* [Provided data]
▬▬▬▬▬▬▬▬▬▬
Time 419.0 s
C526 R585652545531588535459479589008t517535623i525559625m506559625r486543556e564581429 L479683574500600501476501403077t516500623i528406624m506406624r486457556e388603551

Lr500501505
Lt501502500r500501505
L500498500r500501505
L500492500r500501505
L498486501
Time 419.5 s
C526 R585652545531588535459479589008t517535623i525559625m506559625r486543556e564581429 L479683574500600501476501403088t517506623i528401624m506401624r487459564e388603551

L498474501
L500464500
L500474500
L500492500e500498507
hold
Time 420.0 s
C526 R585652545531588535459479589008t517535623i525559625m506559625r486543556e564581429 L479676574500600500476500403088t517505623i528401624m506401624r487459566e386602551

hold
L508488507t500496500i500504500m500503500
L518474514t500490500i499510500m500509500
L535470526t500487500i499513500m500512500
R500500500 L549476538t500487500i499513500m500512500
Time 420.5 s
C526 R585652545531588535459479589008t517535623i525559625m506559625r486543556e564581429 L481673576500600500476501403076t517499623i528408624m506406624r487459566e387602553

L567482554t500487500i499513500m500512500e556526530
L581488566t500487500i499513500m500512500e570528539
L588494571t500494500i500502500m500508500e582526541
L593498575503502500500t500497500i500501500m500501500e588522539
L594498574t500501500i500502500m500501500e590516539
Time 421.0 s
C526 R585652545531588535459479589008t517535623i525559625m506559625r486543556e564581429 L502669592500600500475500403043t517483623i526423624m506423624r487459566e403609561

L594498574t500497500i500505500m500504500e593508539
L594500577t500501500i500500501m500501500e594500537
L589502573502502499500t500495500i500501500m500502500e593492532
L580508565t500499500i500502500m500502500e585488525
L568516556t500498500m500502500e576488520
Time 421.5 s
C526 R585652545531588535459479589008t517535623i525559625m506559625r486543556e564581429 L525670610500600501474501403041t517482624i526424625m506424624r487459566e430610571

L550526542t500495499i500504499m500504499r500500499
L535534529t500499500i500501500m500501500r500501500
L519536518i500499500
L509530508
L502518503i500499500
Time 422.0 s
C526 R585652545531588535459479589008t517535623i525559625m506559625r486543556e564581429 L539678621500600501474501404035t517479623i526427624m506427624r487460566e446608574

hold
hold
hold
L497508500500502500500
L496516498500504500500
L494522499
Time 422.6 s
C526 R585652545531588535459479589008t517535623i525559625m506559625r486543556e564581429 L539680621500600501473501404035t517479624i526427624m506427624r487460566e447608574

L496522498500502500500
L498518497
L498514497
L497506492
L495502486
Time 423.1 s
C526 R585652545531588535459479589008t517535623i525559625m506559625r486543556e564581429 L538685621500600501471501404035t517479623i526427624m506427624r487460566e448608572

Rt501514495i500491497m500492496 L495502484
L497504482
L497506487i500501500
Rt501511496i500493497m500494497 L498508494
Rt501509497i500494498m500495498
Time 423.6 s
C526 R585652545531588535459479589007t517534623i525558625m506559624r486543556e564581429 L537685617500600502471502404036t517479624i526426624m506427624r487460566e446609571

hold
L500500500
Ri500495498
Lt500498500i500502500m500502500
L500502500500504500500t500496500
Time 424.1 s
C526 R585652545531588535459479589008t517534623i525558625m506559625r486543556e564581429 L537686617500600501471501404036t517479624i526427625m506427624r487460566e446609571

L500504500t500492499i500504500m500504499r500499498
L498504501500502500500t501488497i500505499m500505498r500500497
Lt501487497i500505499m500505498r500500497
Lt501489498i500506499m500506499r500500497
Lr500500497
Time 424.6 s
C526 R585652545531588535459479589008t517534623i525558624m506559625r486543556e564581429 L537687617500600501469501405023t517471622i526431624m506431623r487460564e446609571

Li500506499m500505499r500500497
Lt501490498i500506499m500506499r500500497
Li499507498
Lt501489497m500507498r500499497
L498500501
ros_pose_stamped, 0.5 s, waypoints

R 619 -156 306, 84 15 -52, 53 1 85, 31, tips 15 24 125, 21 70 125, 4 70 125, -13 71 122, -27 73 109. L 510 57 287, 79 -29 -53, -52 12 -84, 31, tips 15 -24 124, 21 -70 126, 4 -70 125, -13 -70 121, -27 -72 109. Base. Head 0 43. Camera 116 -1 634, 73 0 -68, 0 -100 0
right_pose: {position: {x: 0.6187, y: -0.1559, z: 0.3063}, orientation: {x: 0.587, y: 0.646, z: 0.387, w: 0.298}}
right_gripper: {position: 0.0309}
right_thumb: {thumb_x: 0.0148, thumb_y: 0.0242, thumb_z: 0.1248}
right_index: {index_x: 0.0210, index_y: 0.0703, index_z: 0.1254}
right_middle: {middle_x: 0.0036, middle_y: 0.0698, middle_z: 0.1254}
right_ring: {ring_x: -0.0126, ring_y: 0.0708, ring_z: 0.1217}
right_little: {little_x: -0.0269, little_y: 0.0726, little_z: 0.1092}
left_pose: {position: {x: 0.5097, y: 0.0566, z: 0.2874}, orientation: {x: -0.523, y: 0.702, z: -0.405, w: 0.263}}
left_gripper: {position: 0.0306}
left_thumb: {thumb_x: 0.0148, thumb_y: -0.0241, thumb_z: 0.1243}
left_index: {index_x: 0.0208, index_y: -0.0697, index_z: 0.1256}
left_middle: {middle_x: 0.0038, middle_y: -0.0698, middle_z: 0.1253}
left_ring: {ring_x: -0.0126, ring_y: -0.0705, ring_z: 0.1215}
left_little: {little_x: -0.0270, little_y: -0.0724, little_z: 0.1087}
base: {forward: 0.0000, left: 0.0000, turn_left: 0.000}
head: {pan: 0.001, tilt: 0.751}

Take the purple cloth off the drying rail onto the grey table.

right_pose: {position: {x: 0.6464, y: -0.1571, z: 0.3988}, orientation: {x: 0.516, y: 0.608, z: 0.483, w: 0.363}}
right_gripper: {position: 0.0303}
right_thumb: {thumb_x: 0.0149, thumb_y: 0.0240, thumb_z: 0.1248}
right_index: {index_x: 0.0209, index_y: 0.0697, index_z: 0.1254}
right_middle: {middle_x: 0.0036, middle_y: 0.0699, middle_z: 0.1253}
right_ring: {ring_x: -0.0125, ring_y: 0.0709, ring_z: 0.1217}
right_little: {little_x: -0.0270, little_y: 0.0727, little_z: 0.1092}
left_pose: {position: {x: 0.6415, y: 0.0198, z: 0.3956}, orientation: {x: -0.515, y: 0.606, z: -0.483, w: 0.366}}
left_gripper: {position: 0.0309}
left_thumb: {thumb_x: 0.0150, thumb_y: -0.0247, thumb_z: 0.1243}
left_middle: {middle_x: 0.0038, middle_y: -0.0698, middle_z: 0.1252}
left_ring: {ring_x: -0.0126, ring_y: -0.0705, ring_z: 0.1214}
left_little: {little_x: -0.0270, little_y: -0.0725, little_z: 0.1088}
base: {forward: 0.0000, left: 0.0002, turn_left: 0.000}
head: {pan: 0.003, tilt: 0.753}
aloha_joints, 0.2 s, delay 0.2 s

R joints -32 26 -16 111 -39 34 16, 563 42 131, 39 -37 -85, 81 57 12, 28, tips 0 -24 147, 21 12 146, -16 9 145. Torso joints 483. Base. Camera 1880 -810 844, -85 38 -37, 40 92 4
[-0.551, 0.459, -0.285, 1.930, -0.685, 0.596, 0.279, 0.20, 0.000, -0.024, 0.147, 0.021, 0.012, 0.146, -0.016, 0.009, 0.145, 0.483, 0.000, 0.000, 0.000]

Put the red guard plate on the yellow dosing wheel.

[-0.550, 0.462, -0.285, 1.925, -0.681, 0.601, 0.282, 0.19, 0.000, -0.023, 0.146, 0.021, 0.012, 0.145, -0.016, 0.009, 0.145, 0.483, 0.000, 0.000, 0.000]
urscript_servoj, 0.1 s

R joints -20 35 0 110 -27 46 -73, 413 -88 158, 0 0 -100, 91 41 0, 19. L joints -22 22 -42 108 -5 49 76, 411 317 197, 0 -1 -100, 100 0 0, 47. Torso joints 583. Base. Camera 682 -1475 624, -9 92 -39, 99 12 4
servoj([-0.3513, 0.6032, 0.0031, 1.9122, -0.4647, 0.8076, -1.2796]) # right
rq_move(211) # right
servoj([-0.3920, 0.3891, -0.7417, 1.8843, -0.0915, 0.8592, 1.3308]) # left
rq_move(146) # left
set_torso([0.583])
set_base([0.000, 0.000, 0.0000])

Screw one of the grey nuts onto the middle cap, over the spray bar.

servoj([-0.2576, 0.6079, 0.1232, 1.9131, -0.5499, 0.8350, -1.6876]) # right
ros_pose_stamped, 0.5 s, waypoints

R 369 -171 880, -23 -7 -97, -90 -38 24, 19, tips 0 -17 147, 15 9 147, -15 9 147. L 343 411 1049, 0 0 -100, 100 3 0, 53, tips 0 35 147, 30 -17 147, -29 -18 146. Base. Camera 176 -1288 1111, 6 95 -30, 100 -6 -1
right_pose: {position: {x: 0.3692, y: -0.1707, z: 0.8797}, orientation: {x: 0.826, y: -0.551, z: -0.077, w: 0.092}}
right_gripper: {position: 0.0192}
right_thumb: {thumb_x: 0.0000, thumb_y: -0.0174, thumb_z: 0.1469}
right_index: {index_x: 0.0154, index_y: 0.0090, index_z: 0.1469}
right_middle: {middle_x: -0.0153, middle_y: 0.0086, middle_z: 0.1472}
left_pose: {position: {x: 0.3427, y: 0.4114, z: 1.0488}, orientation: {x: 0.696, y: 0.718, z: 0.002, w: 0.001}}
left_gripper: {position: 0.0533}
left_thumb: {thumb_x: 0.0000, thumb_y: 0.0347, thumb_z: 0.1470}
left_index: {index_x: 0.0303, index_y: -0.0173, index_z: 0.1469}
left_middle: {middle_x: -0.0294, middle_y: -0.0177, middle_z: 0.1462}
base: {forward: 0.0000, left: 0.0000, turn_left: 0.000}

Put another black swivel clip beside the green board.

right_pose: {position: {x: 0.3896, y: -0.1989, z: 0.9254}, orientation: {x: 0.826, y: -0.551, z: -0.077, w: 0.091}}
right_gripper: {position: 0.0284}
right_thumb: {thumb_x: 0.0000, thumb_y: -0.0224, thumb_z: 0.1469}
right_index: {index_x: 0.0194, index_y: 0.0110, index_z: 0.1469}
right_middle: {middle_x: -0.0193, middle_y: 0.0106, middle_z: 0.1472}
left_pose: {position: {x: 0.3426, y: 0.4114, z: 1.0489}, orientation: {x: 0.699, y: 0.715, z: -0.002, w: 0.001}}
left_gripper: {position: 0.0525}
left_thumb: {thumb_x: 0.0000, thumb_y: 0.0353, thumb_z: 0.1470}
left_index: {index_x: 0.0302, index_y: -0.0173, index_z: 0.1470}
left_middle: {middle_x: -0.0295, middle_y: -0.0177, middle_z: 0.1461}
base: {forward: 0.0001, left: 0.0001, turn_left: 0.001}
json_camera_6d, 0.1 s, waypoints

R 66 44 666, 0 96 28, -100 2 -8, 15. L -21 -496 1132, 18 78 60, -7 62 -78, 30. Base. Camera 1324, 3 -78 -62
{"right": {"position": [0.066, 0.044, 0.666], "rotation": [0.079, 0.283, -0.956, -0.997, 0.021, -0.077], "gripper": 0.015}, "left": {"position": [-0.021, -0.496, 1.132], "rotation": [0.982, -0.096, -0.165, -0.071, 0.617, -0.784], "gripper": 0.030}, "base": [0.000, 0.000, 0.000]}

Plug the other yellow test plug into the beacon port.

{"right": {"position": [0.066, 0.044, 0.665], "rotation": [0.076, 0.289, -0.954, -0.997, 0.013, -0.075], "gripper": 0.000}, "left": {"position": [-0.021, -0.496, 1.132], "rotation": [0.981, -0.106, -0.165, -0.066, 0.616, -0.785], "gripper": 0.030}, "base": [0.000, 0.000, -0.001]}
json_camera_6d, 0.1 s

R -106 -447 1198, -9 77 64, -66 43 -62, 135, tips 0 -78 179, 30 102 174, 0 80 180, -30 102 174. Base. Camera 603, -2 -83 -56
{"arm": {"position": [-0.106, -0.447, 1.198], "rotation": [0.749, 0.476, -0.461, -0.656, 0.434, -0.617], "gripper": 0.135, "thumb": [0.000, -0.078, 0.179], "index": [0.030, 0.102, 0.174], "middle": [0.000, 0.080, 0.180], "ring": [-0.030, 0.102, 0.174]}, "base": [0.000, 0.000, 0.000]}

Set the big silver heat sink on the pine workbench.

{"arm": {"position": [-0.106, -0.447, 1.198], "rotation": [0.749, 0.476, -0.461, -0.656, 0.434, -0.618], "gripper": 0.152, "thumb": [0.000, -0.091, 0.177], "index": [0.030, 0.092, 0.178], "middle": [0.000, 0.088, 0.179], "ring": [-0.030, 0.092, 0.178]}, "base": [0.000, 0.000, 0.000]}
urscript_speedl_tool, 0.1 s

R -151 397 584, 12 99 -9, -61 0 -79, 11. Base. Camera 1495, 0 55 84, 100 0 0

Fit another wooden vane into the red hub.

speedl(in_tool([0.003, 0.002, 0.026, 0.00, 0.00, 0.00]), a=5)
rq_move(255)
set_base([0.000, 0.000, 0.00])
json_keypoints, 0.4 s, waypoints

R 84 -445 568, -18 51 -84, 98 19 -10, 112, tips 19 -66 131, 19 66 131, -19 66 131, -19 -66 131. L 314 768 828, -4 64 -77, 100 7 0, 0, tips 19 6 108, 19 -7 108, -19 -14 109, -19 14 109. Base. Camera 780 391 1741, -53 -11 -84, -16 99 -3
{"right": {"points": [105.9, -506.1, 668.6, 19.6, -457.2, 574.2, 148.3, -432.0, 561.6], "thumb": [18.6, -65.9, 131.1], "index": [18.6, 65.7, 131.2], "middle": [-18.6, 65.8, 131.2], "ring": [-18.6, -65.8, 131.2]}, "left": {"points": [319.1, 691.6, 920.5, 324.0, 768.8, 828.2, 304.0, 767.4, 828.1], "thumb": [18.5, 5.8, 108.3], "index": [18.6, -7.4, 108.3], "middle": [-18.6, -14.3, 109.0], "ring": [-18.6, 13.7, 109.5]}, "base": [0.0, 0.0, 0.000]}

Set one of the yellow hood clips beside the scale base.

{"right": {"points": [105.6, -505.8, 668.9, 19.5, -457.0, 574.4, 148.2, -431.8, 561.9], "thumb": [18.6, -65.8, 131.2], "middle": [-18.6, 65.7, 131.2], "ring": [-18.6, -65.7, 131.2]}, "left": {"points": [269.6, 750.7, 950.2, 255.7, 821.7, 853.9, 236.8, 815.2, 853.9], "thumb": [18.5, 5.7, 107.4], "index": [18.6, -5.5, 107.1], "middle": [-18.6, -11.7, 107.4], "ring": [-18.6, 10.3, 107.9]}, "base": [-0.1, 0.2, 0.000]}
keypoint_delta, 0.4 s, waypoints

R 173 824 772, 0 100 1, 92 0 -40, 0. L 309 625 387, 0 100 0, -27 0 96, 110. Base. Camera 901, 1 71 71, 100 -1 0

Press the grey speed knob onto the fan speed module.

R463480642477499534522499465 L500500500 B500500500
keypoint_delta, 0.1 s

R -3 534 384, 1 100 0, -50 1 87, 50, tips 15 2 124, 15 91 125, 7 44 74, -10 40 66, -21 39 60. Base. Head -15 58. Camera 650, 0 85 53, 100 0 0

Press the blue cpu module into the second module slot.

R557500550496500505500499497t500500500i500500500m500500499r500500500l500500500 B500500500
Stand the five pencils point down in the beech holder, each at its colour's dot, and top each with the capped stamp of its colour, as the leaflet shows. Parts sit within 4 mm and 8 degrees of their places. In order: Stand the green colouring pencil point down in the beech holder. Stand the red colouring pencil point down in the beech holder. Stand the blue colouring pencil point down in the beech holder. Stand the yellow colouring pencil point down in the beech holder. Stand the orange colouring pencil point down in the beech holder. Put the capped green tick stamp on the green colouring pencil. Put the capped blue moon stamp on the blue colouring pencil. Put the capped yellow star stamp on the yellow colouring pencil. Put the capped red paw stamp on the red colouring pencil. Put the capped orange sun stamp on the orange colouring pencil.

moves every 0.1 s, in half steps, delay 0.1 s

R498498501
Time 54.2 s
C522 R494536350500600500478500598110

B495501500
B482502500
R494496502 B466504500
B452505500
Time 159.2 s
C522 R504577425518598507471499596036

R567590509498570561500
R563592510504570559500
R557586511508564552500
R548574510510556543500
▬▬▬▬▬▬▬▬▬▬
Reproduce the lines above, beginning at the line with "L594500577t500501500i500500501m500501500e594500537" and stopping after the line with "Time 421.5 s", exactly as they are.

L594500577t500501500i500500501m500501500e594500537
L589502573502502499500t500495500i500501500m500502500e593492532
L580508565t500499500i500502500m500502500e585488525
L568516556t500498500m500502500e576488520
Time 421.5 s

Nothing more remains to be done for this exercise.